Benchmarking DFT Calculations for Adsorption Studies: Pharmaceuticals and Related Organic Molecules in Cation-Exchanged Zeolites

The choice of the exchange-correlation functional and dispersion correction significantly influences the adsorption energies obtained from dispersion-corrected density functional theory (DFT) methods. Several studies have employed different approaches to calculate the adsorption energy of small (and a few large) molecules in all-silica or protonated zeolites, often referencing high-level computational results or experimental data. However, systematic investigations into the adsorption of large pharmaceutical and personal care product (PPCP) contaminants in cation-exchanged zeolites remain limited. This study aims to determine which functional is particularly well-suited for large-scale screening of large PPCP adsorption in cation-exchanged zeolites.

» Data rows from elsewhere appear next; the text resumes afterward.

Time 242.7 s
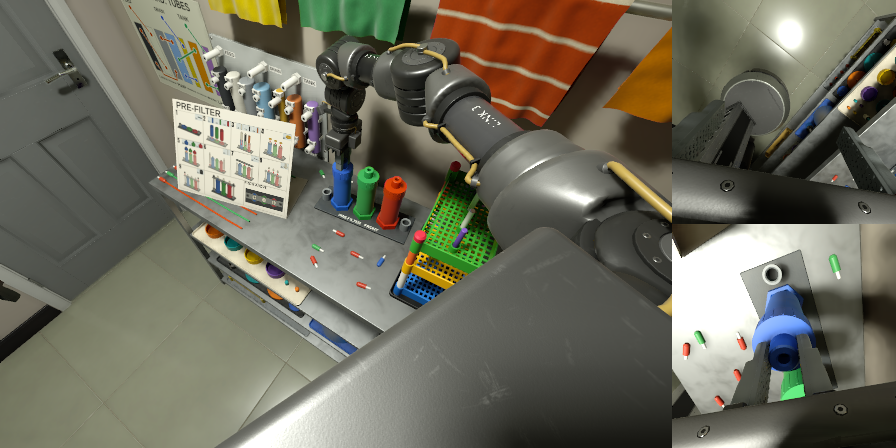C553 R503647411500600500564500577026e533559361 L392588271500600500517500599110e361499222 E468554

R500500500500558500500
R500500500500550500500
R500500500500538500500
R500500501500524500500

We have studied nine (mono- and divalent) metal cations (including alkali, alkaline earth, and transition metals) and compared 11 dispersion-corrected DFT approaches, including methods based on pairwise dispersion corrections, nonlocal van der Waals, and Minnesota density functionals. Furthermore, saturated cluster (SC) models are used to calculate DFT energies, which are then compared with the “gold standard” reference values from the DLPNO–CCSD(T) method. For periodic systems, the variation in adsorption energies for host–guest combinations is explained using cationic radii versus adsorption energy trends, with a few exceptions further clarified through charge density mapping, which identifies cases in which cation−π interactions are present. On the other hand, in SC models, various error statistics, along with the decomposition of total adsorption energies into electronic and dispersion contributions (for DFT) and Hartree–Fock and correlation energies (CCSD(T)), are applied to identify the most accurate functional for PPCPs@cation-FAU complexes. Overall calculations and error analysis provide a clear conclusion that the PBEsol-D3 functional can be recommended for the prediction of PPCP adsorption energies in cation-exchanged and all-silica zeolites.